12 februari 201201:23
Door Joep Meijsen
Ook de derde All Star Game in Eindhoven werd gewonnen door de imports. Deze keer was er echter extra tijd nodig. De All Stars knokten vanuit een 6-2 en een 8-5 achterstand terug en Paul Vincent scoorde kort na de hervatting de winnende goal.
Na zestig minuten spelen was de stand 8-8 en de speaker was al bezig om het publiek een plezierige thuisreis te wensen. Dat was echter niet naar de zin van de spelers. Paul Vincent schaatste direct naar de referee en niet veel later volgde de oproep dat er vijf minuten overtime zou worden gespeeld. Jurryd Smid had de wedstrijd in het voordeel van Nederland kunnen beslissen, maar in de tegenaanval bediende Niko Suoraniemi zijn Eindhovense teamgenoot Paul Vincent voor de winnende goal.
Het vormde een bekroning voor een met ruim 1600 toeschouwers heel behoorlijk bezochte All Star Game, die steeds meer het karakter krijgt van een gezellig feestje voor ijshockeyminded Nederland met heel veel bekende gezichten op de tribune. Nieuw was de skill challenge, waarbij vooral de drie sublieme penaltyshots van Kevin Bruijsten het publiek op de banken kreeg. De aanvaller van Eindhoven klopte in de finale van de penalty shootout Diederick Hagemeijer. Favoriet Paul Vincent scoorde een geniaal eerste penaltyshot, maar stuikelde in de tweede ronde.
Eerder werd Marcus Pryde van Heerenveen gekroond tot snelste schaatser, hij klopte in de finale Marcel Kars. Waar vrijwel iedereen ervan uitging dat John Gordon het hardste schot zou hebben, ging de finale bij dit onderdeel tussen Akim Ramoul van Geleen en Barry Horman van Herentals. Ramoul won met de kleinst mogelijke marge. Zijn ultieme schot klokte 154 kilometer per uur, terwijl Horman bleef steken op 153 kilometer per uur.
Van de bondscoach hoeft het allemaal niet. ‘De skills waren wel leuk, maar ik vind dit soort All Star Games maar niks. Het is geen serieus ijshockey. Ik had met mijn ploeg liever een echte wedstrijd gespeeld. Daar hebben we veel meer aan dan aan een wedstrijd waarin spelers elkaar amper aanraken. In dit soort wedstrijden leer ik niets over mijn ploeg', aldus Larry Suarez na afloop.

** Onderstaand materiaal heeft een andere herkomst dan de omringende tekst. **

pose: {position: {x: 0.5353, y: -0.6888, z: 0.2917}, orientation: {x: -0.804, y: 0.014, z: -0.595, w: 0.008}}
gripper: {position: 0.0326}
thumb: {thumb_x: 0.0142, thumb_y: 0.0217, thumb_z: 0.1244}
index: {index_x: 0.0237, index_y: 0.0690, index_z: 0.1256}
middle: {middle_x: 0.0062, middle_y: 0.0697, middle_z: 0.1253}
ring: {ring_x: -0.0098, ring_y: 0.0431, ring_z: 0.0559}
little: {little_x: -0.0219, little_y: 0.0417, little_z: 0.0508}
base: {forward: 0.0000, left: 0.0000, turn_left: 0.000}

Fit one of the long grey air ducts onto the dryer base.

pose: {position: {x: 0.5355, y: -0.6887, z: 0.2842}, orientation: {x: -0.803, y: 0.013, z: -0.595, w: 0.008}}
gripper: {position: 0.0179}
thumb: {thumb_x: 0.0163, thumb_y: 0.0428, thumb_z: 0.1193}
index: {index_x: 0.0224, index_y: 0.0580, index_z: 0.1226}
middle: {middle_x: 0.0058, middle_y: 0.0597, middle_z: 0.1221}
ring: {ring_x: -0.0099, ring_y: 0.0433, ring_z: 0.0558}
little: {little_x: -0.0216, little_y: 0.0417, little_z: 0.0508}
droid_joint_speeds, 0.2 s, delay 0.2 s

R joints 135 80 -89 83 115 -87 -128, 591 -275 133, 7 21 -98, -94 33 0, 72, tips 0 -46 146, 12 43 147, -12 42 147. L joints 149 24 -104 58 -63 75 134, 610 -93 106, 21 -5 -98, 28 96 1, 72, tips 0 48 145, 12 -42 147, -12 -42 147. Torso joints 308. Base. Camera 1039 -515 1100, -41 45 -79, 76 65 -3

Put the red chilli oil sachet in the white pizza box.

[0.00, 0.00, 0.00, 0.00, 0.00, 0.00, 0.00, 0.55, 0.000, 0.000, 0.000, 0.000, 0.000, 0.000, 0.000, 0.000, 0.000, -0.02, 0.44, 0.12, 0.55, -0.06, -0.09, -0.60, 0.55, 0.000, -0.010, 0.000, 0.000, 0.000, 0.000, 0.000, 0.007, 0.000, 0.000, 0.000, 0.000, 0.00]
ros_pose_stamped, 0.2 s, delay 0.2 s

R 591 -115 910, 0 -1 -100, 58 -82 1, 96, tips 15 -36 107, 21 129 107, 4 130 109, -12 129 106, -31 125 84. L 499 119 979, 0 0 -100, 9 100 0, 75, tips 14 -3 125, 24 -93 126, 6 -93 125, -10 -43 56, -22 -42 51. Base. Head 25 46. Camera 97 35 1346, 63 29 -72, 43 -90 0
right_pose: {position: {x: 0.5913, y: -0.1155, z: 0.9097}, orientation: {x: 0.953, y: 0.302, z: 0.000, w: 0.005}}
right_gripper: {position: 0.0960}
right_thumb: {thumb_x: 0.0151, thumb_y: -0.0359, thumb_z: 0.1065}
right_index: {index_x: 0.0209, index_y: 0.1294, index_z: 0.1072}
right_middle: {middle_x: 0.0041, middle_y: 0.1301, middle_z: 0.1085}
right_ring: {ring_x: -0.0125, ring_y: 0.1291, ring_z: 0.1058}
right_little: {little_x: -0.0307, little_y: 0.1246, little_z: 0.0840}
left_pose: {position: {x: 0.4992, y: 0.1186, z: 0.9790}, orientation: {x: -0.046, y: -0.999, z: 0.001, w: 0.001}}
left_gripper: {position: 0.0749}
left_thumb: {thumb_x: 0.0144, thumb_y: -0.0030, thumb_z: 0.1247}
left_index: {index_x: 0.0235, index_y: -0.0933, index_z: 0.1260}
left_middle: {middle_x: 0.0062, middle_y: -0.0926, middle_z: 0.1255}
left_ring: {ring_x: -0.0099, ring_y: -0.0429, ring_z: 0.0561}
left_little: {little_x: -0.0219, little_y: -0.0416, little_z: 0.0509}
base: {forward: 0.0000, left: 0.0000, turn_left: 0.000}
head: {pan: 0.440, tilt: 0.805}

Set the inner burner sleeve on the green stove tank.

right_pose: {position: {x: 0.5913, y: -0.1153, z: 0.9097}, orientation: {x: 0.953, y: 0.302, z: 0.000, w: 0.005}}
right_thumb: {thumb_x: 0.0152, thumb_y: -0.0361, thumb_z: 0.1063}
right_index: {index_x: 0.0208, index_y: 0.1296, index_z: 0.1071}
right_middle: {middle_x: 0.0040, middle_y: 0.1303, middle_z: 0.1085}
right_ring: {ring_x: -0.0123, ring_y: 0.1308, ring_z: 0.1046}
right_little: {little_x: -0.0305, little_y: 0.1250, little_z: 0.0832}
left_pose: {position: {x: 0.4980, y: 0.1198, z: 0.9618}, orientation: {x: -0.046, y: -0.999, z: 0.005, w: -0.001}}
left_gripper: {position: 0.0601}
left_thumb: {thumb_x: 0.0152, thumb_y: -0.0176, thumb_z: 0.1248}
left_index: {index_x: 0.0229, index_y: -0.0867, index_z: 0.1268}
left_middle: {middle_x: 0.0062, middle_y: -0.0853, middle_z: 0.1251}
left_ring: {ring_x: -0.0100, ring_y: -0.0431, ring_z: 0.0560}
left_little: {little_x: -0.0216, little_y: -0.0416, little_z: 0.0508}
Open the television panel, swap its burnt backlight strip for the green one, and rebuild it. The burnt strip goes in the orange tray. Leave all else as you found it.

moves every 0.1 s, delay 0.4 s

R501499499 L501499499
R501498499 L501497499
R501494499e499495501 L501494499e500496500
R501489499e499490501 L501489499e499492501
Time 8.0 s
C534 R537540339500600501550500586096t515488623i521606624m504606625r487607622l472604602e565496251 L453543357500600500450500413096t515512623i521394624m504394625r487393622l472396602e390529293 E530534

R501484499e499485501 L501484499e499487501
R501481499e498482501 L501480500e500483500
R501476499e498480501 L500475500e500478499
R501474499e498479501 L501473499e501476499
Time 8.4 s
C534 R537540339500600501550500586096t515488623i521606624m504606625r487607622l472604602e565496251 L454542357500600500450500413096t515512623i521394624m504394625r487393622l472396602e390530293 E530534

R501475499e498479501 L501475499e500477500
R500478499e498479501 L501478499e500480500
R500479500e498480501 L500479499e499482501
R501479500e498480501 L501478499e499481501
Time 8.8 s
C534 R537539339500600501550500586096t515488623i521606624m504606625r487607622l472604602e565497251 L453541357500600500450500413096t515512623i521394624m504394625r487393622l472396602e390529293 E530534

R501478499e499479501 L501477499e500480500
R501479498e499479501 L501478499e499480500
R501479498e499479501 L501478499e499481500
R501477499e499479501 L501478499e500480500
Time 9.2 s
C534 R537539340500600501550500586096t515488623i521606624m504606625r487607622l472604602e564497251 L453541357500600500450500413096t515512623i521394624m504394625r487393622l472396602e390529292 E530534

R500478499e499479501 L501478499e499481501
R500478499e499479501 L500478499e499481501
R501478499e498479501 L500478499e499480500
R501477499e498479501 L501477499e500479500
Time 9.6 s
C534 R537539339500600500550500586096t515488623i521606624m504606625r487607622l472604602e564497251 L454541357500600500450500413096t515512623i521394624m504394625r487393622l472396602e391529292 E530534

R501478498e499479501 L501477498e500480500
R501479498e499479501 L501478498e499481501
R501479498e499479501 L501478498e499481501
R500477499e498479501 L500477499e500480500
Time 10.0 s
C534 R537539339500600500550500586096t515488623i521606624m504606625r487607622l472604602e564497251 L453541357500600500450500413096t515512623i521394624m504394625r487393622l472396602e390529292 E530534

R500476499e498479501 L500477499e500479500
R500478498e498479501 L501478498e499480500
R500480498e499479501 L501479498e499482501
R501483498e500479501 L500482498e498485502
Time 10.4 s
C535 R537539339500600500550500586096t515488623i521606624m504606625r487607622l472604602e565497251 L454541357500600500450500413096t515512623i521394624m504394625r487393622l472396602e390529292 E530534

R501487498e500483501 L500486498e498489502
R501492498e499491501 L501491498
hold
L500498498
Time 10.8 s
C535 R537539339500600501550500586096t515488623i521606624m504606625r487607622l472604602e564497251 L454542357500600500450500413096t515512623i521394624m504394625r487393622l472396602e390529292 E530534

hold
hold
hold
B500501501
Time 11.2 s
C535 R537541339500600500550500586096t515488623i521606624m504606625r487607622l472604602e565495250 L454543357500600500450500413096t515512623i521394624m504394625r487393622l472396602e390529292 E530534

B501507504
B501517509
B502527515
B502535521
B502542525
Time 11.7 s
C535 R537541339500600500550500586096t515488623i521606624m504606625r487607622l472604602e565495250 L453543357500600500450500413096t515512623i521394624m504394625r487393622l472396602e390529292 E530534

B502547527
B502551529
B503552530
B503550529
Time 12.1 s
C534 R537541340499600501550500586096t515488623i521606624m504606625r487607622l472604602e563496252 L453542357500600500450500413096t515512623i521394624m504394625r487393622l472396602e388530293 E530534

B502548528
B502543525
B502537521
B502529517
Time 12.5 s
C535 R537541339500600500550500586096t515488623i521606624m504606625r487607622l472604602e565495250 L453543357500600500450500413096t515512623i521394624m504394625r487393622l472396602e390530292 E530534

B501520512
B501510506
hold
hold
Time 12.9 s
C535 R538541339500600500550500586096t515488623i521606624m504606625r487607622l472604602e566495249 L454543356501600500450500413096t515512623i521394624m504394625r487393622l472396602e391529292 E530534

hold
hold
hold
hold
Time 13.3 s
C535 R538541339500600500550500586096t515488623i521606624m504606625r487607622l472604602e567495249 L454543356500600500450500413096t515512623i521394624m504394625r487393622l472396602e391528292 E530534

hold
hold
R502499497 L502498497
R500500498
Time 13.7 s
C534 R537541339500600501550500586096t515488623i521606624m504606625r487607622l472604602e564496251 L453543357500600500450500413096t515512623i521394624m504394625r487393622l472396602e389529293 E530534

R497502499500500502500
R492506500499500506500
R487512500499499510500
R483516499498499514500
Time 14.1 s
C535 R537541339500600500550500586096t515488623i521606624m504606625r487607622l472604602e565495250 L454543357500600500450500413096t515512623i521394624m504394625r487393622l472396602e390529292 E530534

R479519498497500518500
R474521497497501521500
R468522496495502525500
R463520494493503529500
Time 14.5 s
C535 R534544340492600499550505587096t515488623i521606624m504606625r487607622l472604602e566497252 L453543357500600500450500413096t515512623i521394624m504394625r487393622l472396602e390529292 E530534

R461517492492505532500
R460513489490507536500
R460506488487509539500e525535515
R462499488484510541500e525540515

Het was wel het eerste optreden van Suarez als bondscoach van Oranje in eigen land. Hij liet zijn drie goalies, Ian Meierdres, Martijn Oosterwijk en Fabian Schotel ieder een periode optreden. Het is maar zeer de vraag of Phil Groeneveld nog een keer zal overkomen uit Canada voor het WK, waardoor dit ook waarschijnlijk het trio zal zijn dat in Polen het doel van Oranje moet verdedigen.
Bij Oranje was het vooral de Haagse lijn van Jan-Jaap Natte, Tony Demelinne en Marco Postma die goed draaide, met vier van de acht Oranje-goals. Natte was met drie treffers de topscorer bij Oranje. De in één lijn spelende Levi Houkes, Kevin Bruijsten en Raphael Joly namen ieder een goal voor hun rekening. De achtste Oranje-treffer kwam op naam van Marcel Kars, die samen met Diederick Hagemeijer en Ivy van den Heuvel speelde.
Bij de All Stars scoorden David Burgess van Geleen en Marcus Pryde van Heerenveen ieder twee keer. De andere goals kwamen op naam van Mario Mjelleli, Tyler Melancon, Pippo Limnell, Barry Horman en tenslotte dus Paul Vincent. De coaching van de All Stars was in handen van het Amsterdamse duo Ron Berteling en Alexander Schaafsma, die dus hun tweede overwinning van het seizoen konden vieren.
Voor ijshockey op het scherpst van de snede hoeft niemand naar de All Star Game te komen. Als ijshockeyviering begint het echter een duidelijke plek te verwerven op de Nederlandse ijshockeykalender. De spelers hadden onderling veel lol, het publiek leek zich wel te vermaken en daarmee was het vooral een plezierige onderbreking van het seizoen.